Loose Leaves, 1st run Tuesday 16 March 1999 in The Morning News of Northwest Arkansas
By Ben S. Pollock
Copyright 1999 Donrey Media Group
The solution for the Year 2000 problem is for everyone to turn Jewish.
“Y2K,” as it is abbreviatedly known, refers to older computer programs reading years in two digits, which might assume the last ’00 and not the next ’00. The fear is that bank accounts might be erased because nearly all of us had zero balances in 1900 and that airplanes might crash because the air-traffic-control system had nowhere to go but up, back in 1900.
But to think, if not become, Jewish might be the best way to prevent millennia mayhem. This is the Jewish year 5759. It refers to the number of years, according to tradition if not scientific calculation, since Adam was born.
What a week that was.
The Jewish New Year, Rosh Hashana, is the first day of the Hebrew month of Tishri. In the 1999 Gregorian calendar it falls on Saturday, Sept. 11. The Jewish calendar is a lunar one, like the one that sets when Easter and related Christian holidays fall.
Thus, come September the year will be 5760. We’ll have 240 years, not 9 1/2 months, to worry about the next millennium, 6000. Jews are not known to worry compulsively.

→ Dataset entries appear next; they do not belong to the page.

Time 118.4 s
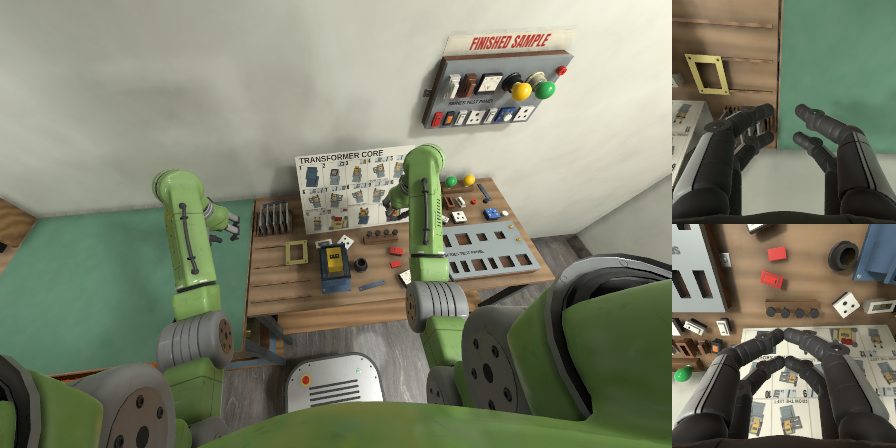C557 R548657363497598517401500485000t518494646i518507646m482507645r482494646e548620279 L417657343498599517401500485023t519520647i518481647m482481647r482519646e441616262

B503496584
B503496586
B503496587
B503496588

Besides, the individualistic, disorganized approach for which Jewish people are known will prevent videocassette players from flashing 00:00 at the top of the Hebraic year 6000. Why? Because Jewish new years do not begin at midnight sharp, but at about sundown on the evening before the day itself.

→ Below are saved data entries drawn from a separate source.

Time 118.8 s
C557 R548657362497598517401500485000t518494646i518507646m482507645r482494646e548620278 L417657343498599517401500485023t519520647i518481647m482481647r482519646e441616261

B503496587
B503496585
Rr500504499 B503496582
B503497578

So sit back and “nosh” on a snack and a beverage.
Relax, because it does not matter if the Jewish New Year begins at midnight or whenever the sun gets around to setting. This holiday occurs on the first day of the SEVENTH month.

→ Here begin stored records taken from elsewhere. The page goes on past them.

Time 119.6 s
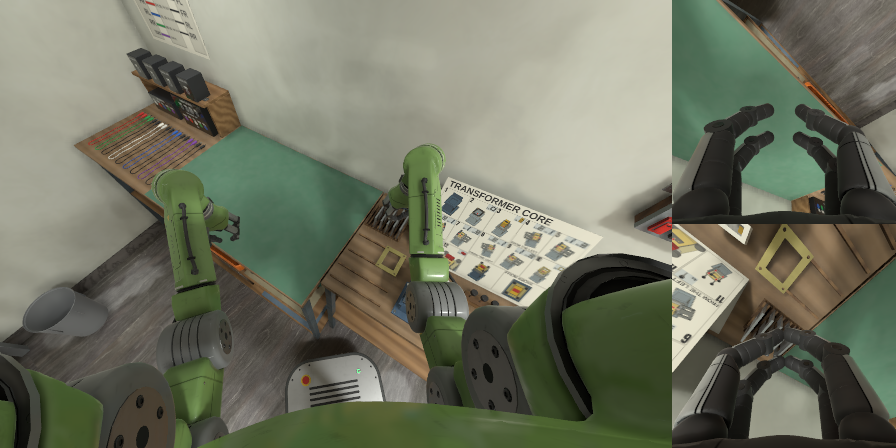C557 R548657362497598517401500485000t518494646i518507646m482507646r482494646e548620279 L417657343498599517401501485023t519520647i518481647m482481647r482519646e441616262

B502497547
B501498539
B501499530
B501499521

According to the Exodus Chapter 12, the FIRST month in the Jewish calendar is Nisan, whose first day falls in this Gregorian year on Thursday, March 18 — well, the first day of the first month begins at sunset Wednesday, March 17.
Put your feet up; the millennium will be here either sooner than you think, or much later.
What do the Jewish people celebrate in their first month? Why the holy festival of Pesach, the Passover, celebrating the exodus of slaves from Egypt.
This spring agricultural celebration doesn’t begin on the first day of Nisan. God through Moses in the Hebrew Scriptures calls for the eight-day Feast of Unleavened Bread to begin on the 14th of Nisan (sundown Wednesday, March 31).
“Hey, what’s a couple of weeks,” the Lord says. “It’s the vernal equinox. Plant crops. Smell My early flowers. See a sunset. And Happy Rosh Hashana — in six months.”
We should feel commanded to post Jewish calendars next to the Ten Commandments in our public schools and open courts.
You don’t have to be Jewish to successfully debug your home computer. Just click on the Date-and-Time icon in your Microsoft Meltdown Manager or Apple core menu and change today from Tuesday, March 16, to Tuesday, Adar 28 — after switching from the “U.S.” to the “Israeli” setting.
There you go, 240 years free of millennial worry years, give or take six lunar months.
With this simple, 3,760-year change from Gregorian to Hebrew, arguments about whether the 21st century begins Jan. 1, 2000, or Jan. 1, 2001, fade in seriousness.
I am fading in seriousness.
To return to the secular, humanistic world, many people seem not quite to understand the arguments of those who boringly insist that Jan. 1, 2001, begins the new century. This is America. Let’s just outmaneuver them.
Let us agree, and lobby Congress to legislate, that next year begins not the 21st century but the 20th. This will make life easy. The 2000s are the 20th century.
This is so easy to remember, we should have done it centuries ago.
It is the basest logic. For 99 years; or 98 years; or 97 years, two months (or three months since March is the third month) and 16 days, this has been the 1900s and therefore must be the 19th century because they share the first four letters.
The 1800s comprise the 18th century. Our beloved country declared independence in 1776 in the 17th century.
Freedom is what this is all about. We will not be told what to do or what the truth is, especially when the truth is obvious like this. We know we are smarter than preceding generations.
The president will back us on this and get Congress to go along. If there is anyone who ought to want to turn back the clock, it is Bill Clinton, give or take a few months, and a sunset or two.